The New Lights on the Block

A year and a half ago, Detroit resident Minnie Ramirez was working at a medical facility only a block away from her house. Only a block, and yet she never walked home. “It was really scary to be out there,” she admitted.

Kimberly Hill Knott, the Director of Policy for Detroiters Working for Environmental Justice, notes the benefits of the new lights are many: “not only that they’re new, but they look nice, and they’re energy efficient.”

The lack of light invited crime to the block, she said, and left her ill prepared to protect herself or even report crime to the appropriate authorities. “When you call 911, they’re going to ask you, ‘Can you describe the person?’ Well, how can you describe them in the dark?”

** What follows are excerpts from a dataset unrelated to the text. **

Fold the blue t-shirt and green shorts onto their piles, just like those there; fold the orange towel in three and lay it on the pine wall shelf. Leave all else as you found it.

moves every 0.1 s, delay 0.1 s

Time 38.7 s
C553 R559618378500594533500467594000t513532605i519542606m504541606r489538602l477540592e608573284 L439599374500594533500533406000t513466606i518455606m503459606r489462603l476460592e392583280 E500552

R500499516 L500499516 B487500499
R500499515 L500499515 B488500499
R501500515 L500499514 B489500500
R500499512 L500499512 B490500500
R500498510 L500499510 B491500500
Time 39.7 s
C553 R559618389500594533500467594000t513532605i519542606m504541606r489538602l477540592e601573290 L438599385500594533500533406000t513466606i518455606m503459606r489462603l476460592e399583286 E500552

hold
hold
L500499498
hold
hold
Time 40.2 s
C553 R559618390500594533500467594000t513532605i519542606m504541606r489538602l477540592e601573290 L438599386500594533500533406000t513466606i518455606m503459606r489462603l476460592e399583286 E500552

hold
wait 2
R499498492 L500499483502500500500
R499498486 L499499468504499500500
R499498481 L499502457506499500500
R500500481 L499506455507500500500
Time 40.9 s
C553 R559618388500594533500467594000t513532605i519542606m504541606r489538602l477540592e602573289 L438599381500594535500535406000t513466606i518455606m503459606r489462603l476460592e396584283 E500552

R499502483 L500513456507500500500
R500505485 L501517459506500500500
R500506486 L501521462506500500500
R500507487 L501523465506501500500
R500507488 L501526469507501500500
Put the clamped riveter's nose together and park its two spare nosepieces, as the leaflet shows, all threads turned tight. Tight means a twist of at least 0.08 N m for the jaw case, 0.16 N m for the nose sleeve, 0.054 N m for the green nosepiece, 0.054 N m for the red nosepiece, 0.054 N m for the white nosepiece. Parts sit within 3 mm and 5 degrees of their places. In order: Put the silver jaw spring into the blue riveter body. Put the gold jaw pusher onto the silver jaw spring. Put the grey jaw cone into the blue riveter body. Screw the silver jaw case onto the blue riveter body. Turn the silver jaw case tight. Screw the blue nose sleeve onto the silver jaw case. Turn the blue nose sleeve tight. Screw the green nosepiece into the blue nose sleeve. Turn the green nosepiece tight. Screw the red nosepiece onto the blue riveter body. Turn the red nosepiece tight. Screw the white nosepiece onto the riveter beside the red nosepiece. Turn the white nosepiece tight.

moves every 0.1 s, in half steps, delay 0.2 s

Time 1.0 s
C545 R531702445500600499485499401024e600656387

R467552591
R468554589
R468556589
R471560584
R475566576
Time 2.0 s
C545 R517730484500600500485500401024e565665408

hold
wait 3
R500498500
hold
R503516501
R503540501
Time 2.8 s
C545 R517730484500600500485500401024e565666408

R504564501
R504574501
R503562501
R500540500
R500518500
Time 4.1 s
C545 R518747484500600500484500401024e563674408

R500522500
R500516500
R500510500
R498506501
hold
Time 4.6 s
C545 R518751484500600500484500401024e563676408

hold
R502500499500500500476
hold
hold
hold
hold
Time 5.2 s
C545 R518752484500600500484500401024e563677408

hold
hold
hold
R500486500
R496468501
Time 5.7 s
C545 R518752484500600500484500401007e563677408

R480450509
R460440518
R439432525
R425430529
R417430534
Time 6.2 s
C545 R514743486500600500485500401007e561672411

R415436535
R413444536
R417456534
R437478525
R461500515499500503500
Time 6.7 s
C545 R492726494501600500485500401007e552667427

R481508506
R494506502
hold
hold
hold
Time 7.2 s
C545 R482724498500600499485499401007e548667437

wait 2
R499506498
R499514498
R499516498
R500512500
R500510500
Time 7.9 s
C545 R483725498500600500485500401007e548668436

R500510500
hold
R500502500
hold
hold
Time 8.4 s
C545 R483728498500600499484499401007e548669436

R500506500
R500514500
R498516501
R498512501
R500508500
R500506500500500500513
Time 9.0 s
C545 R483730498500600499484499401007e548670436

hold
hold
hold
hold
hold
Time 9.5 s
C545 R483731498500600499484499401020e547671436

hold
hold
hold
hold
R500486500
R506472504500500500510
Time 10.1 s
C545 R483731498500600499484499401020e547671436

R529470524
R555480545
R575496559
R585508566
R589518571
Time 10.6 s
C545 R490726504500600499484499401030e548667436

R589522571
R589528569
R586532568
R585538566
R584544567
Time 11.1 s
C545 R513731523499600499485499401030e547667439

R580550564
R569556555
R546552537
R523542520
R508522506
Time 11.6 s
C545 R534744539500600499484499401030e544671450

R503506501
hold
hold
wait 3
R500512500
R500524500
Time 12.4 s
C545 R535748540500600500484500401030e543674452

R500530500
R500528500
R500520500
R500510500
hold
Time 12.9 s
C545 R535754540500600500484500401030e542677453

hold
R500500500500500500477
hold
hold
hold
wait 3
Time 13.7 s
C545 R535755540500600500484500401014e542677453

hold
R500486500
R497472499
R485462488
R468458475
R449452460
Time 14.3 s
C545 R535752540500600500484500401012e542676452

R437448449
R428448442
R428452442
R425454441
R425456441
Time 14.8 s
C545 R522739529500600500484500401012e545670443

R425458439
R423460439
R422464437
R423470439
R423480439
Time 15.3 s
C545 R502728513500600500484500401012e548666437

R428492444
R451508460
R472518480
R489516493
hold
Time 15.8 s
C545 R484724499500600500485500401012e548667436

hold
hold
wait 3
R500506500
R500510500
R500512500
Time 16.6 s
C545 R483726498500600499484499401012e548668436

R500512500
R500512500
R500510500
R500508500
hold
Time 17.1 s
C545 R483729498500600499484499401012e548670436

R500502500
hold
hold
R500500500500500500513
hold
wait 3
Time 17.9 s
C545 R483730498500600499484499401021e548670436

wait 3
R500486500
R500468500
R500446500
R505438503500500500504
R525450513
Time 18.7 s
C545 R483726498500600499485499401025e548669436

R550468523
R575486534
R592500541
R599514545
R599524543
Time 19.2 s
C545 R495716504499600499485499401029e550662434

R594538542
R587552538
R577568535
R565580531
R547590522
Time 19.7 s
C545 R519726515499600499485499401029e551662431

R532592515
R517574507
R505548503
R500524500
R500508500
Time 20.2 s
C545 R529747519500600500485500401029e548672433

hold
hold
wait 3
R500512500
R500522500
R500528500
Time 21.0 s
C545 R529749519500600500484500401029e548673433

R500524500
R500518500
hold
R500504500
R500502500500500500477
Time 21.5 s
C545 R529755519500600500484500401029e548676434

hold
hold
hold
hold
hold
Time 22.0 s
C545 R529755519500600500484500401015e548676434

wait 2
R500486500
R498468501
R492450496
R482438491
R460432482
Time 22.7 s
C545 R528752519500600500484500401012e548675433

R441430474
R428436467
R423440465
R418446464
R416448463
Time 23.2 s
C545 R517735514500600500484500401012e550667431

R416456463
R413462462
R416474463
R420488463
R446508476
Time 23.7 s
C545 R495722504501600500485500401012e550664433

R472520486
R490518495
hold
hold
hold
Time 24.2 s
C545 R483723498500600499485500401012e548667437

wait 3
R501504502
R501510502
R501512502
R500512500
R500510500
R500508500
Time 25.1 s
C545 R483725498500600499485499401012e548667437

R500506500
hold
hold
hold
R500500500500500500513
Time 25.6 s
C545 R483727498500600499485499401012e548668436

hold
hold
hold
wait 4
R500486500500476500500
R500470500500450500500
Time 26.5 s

The situation forced Ramirez to drive to work, despite living so close. She and her neighbors attempted to compensate for the lack of light by shining floodlights into nearby allies and leaving porch lights on. Still, it’s not the same as a well-lit street.

When the PLA’s new streetlights kicked back on a few months later, Ramirez felt that the city had “followed through” on its promise. “We were so happy to see that light,” she gushed. “We’re more at ease, more comfortable. I can see what’s out there before I even open my door. We’re able to do more things.”

“It’s adding to the resurgence of the city, the renaissance. … You cannot rebuild a city just focusing on downtown and midtown; you must move to the communities. I think this is a step in the right direction.” - Kimberly Hill Knott, Director of Policy for Detroiters Working for Environmental Justice

Not to say the neighborhood is suddenly perfect. “You still live in an urban city, you still have to take care of yourself, and look around, and do what you have to do, but the lighting does help a lot,” she said. There’s merit to her thinking: Burglaries, larcenies, and other petty crimes in Detroit were down 18 percent in 2015, the second year of the PLA project.

As for her once-dreaded commute home, she added, “I’m able to walk around now, on that block. I’ll even take my grandson walking. I feel empowered.”